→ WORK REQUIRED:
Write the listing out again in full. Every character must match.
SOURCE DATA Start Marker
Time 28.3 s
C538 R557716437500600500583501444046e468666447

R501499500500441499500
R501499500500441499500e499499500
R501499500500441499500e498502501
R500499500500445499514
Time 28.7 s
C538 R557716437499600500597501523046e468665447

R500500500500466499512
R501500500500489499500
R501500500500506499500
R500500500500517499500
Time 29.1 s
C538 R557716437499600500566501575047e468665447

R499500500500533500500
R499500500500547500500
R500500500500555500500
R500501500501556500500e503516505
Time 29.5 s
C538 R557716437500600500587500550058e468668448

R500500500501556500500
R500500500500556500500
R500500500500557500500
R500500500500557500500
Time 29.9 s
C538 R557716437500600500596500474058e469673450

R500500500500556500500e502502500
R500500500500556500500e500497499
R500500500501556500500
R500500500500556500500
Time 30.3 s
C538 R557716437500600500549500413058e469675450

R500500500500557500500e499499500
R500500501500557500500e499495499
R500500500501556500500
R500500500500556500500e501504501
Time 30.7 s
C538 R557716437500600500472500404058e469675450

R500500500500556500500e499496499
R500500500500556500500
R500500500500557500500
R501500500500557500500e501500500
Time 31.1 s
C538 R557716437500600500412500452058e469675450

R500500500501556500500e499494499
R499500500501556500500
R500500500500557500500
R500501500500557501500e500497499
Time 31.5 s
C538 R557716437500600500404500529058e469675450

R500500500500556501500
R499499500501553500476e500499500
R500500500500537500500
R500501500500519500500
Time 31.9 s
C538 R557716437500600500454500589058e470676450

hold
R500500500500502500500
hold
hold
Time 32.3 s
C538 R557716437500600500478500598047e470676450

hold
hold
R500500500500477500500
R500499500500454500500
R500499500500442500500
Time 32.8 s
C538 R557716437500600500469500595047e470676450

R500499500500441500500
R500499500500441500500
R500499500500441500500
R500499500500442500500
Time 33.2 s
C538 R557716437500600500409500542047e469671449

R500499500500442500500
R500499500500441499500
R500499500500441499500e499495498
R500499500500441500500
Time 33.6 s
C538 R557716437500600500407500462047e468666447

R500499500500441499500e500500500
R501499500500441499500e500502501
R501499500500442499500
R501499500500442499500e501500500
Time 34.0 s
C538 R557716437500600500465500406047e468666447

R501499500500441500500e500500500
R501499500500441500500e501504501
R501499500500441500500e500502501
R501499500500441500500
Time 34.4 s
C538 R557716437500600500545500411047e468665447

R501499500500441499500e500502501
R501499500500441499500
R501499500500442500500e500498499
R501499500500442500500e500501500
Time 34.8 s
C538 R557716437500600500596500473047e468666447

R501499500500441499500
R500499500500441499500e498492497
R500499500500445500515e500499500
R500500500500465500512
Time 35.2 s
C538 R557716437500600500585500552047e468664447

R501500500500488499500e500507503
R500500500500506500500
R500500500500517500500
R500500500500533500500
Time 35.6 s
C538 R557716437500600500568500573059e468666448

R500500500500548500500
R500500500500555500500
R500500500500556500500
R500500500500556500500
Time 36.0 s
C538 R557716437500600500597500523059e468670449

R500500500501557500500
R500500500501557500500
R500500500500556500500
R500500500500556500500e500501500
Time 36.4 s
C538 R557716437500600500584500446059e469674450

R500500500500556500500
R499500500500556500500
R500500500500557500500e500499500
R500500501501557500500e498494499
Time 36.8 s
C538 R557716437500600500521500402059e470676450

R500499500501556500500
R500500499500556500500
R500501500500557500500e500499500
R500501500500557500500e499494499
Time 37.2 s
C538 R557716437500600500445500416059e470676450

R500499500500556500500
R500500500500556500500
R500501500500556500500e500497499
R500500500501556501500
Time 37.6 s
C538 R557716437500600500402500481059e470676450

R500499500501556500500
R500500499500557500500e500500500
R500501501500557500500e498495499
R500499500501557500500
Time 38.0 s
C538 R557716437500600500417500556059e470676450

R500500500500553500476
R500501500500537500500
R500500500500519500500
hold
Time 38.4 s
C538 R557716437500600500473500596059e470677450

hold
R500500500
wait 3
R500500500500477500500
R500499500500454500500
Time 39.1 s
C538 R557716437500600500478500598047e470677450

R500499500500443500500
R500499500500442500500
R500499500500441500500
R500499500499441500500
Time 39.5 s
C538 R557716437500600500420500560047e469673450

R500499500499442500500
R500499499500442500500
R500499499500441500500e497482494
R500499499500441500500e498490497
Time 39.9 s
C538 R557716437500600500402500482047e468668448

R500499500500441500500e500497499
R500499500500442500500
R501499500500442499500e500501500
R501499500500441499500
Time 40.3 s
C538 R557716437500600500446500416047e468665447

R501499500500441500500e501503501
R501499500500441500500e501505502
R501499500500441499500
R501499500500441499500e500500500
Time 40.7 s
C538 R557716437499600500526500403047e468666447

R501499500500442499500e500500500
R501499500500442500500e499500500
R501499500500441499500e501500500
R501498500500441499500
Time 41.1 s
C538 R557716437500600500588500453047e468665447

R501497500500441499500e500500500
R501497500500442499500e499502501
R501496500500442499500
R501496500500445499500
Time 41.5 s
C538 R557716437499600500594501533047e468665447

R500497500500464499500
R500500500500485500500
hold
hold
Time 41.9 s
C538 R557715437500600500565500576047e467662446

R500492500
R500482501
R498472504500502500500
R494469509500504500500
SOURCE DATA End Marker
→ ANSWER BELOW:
Time 28.3 s
C538 R557716437500600500583501444046e468666447

R501499500500441499500
R501499500500441499500e499499500
R501499500500441499500e498502501
R500499500500445499514
Time 28.7 s
C538 R557716437499600500597501523046e468665447

R500500500500466499512
R501500500500489499500
R501500500500506499500
R500500500500517499500
Time 29.1 s
C538 R557716437499600500566501575047e468665447

R499500500500533500500
R499500500500547500500
R500500500500555500500
R500501500501556500500e503516505
Time 29.5 s
C538 R557716437500600500587500550058e468668448

R500500500501556500500
R500500500500556500500
R500500500500557500500
R500500500500557500500
Time 29.9 s
C538 R557716437500600500596500474058e469673450

R500500500500556500500e502502500
R500500500500556500500e500497499
R500500500501556500500
R500500500500556500500
Time 30.3 s
C538 R557716437500600500549500413058e469675450

R500500500500557500500e499499500
R500500501500557500500e499495499
R500500500501556500500
R500500500500556500500e501504501
Time 30.7 s
C538 R557716437500600500472500404058e469675450

R500500500500556500500e499496499
R500500500500556500500
R500500500500557500500
R501500500500557500500e501500500
Time 31.1 s
C538 R557716437500600500412500452058e469675450

R500500500501556500500e499494499
R499500500501556500500
R500500500500557500500
R500501500500557501500e500497499
Time 31.5 s
C538 R557716437500600500404500529058e469675450

R500500500500556501500
R499499500501553500476e500499500
R500500500500537500500
R500501500500519500500
Time 31.9 s
C538 R557716437500600500454500589058e470676450

hold
R500500500500502500500
hold
hold
Time 32.3 s
C538 R557716437500600500478500598047e470676450

hold
hold
R500500500500477500500
R500499500500454500500
R500499500500442500500
Time 32.8 s
C538 R557716437500600500469500595047e470676450

R500499500500441500500
R500499500500441500500
R500499500500441500500
R500499500500442500500
Time 33.2 s
C538 R557716437500600500409500542047e469671449

R500499500500442500500
R500499500500441499500
R500499500500441499500e499495498
R500499500500441500500
Time 33.6 s
C538 R557716437500600500407500462047e468666447

R500499500500441499500e500500500
R501499500500441499500e500502501
R501499500500442499500
R501499500500442499500e501500500
Time 34.0 s
C538 R557716437500600500465500406047e468666447

R501499500500441500500e500500500
R501499500500441500500e501504501
R501499500500441500500e500502501
R501499500500441500500
Time 34.4 s
C538 R557716437500600500545500411047e468665447

R501499500500441499500e500502501
R501499500500441499500
R501499500500442500500e500498499
R501499500500442500500e500501500
Time 34.8 s
C538 R557716437500600500596500473047e468666447

R501499500500441499500
R500499500500441499500e498492497
R500499500500445500515e500499500
R500500500500465500512
Time 35.2 s
C538 R557716437500600500585500552047e468664447

R501500500500488499500e500507503
R500500500500506500500
R500500500500517500500
R500500500500533500500
Time 35.6 s
C538 R557716437500600500568500573059e468666448

R500500500500548500500
R500500500500555500500
R500500500500556500500
R500500500500556500500
Time 36.0 s
C538 R557716437500600500597500523059e468670449

R500500500501557500500
R500500500501557500500
R500500500500556500500
R500500500500556500500e500501500
Time 36.4 s
C538 R557716437500600500584500446059e469674450

R500500500500556500500
R499500500500556500500
R500500500500557500500e500499500
R500500501501557500500e498494499
Time 36.8 s
C538 R557716437500600500521500402059e470676450

R500499500501556500500
R500500499500556500500
R500501500500557500500e500499500
R500501500500557500500e499494499
Time 37.2 s
C538 R557716437500600500445500416059e470676450

R500499500500556500500
R500500500500556500500
R500501500500556500500e500497499
R500500500501556501500
Time 37.6 s
C538 R557716437500600500402500481059e470676450

R500499500501556500500
R500500499500557500500e500500500
R500501501500557500500e498495499
R500499500501557500500
Time 38.0 s
C538 R557716437500600500417500556059e470676450

R500500500500553500476
R500501500500537500500
R500500500500519500500
hold
Time 38.4 s
C538 R557716437500600500473500596059e470677450

hold
R500500500
wait 3
R500500500500477500500
R500499500500454500500
Time 39.1 s
C538 R557716437500600500478500598047e470677450

R500499500500443500500
R500499500500442500500
R500499500500441500500
R500499500499441500500
Time 39.5 s
C538 R557716437500600500420500560047e469673450

R500499500499442500500
R500499499500442500500
R500499499500441500500e497482494
R500499499500441500500e498490497
Time 39.9 s
C538 R557716437500600500402500482047e468668448

R500499500500441500500e500497499
R500499500500442500500
R501499500500442499500e500501500
R501499500500441499500
Time 40.3 s
C538 R557716437500600500446500416047e468665447

R501499500500441500500e501503501
R501499500500441500500e501505502
R501499500500441499500
R501499500500441499500e500500500
Time 40.7 s
C538 R557716437499600500526500403047e468666447

R501499500500442499500e500500500
R501499500500442500500e499500500
R501499500500441499500e501500500
R501498500500441499500
Time 41.1 s
C538 R557716437500600500588500453047e468665447

R501497500500441499500e500500500
R501497500500442499500e499502501
R501496500500442499500
R501496500500445499500
Time 41.5 s
C538 R557716437499600500594501533047e468665447

R500497500500464499500
R500500500500485500500
hold
hold
Time 41.9 s
C538 R557715437500600500565500576047e467662446

R500492500
R500482501
R498472504500502500500
R494469509500504500500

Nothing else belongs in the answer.